Miglior rimedio qui trovar conviene.
     Qui il pianto in tutto ho da lasciar da parte.
     Ne debbo io far querela? ò pure è bene,
     Ch’io taccia? et usi anch’ io la froda, e l’arte?
     E come il tempo commodo mi viene,
     Vendichi à pien le lagrime, c’hò sparte?
     Ma debbo intanto al Calidonio regno
     Tornarmi? ò passar qui l’ ira, e lo sdegno?

Ma non debbo mostrar, com’ io son quella,
     Che nacqui già de la crudele Althea?
     E che di Meleagro io son sorella,
     Che fe bere à due zij l’onda Lethea?
     Non debbo io far ver lui l’alma rubella,
     S’egli ha ver me la mente ingiusta, e rea?
     S’ella uccise già il figlio, il figlio il zio,
     Ben torre à due stranier l’alma poss’io.

Se l’effetto sarà, come io vorrei,
     E farà l’error mio pare à la voglia,
     Farò vedere al mio marito, e à lei
     Quel, che può far la muliebre doglia.
     Ne mi torrò da i novi pensier miei,
     Ch’à le lor membra l’anima non toglia.
     Mostrerò lor con più d’un corpo essangue,
     Quel, ch’è far’ onta al Calidonio sangue.

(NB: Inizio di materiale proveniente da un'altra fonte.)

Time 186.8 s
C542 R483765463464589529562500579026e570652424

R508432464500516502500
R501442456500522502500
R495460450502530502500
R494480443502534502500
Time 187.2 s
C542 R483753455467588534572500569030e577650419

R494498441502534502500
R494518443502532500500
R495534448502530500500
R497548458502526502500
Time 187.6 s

Ma non è degno, ch’io del mio consorte
     (Senza tentar qualche parer più giusto)
     Dia cosi tosto à la spietata corte
     Di Stige l’alma, et à la tomba il busto.
     S’han rimedij à tentar di varia sorte
     Per torlo à questo amore indegno, e ingiusto:
     E s’avien poi, che pur la tenga, e l’ami,
     Tutti i modi à tentar s’ hanno più infami.

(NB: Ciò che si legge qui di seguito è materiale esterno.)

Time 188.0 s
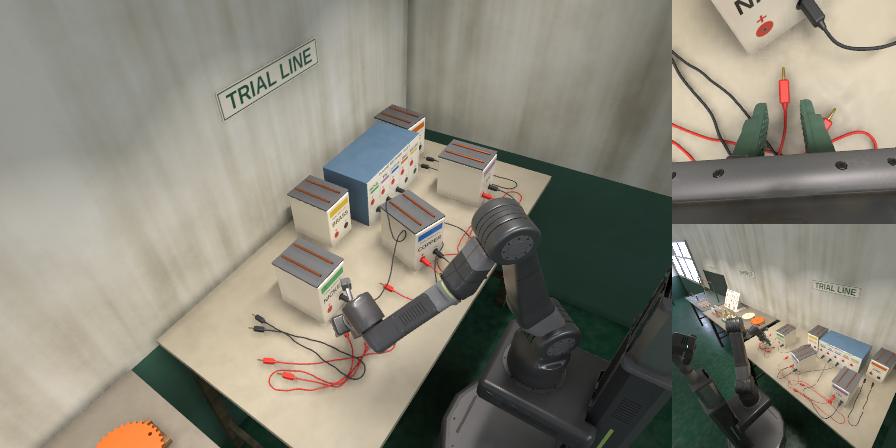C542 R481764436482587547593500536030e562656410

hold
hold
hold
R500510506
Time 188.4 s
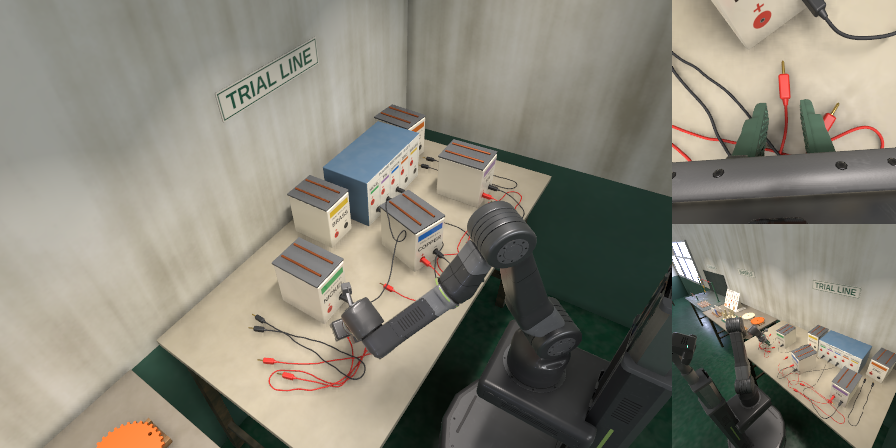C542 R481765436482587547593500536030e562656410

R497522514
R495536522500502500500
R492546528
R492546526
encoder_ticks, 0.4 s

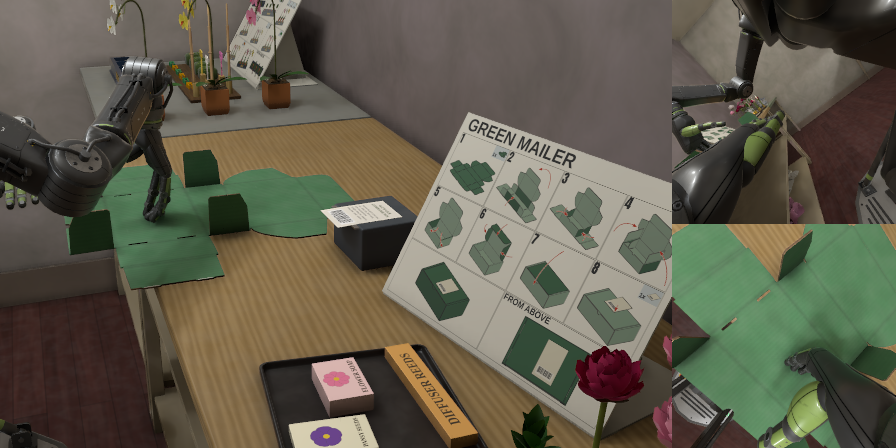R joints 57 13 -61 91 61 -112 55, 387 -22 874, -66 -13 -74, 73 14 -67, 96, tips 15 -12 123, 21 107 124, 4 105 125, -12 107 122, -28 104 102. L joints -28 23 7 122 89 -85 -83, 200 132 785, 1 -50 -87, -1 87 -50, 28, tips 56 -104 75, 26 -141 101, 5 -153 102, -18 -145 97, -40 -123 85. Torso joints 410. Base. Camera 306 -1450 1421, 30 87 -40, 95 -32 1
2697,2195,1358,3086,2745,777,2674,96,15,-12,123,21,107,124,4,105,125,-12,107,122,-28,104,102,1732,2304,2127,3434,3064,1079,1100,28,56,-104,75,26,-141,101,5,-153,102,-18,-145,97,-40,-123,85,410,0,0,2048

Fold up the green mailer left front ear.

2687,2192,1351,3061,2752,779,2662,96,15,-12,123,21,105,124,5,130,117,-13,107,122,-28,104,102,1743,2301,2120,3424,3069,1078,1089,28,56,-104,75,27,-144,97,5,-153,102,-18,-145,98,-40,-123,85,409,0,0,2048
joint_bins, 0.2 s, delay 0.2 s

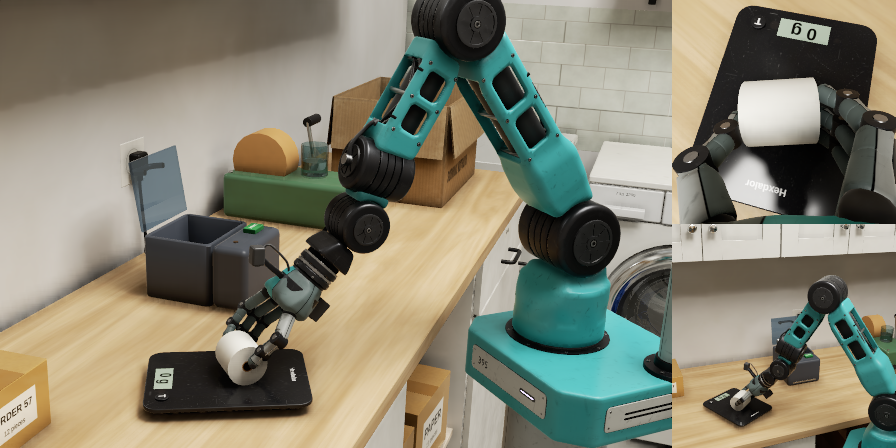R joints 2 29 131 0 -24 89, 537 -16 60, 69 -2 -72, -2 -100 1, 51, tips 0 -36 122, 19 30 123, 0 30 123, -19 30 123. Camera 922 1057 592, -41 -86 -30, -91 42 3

Dopo vario pensar le cade in mente
     De la camicia, c’hebbe dal Centauro,
     La cui virtù per quel, ch’ella ne sente,
     Può dare al morto amor forza, e ristauro.
     Già molto prima ad una sua servente
     L’havea fatta adornar di seta, e d’auro:
     Il cui ricamo d’or, d’ostro, e di seta
     Lo sparso sangue à l’occhio asconde, e vieta.

Poi, che la donna dal Centauro intese,
     Che ’l sangue al morto amor potea dar forza,
     Perche non fosse schiva à l’occhio, prese
     Parer di dare al sangue un’altra scorza.
     E con vermigli fior tale il lin rese,
     Ch’ogni occhio à creder, che vi guarda, sforza:
     Che i vaghi, e sparsi fior, ch’ornano il panno,
     Non denno altrove star, che dove stanno.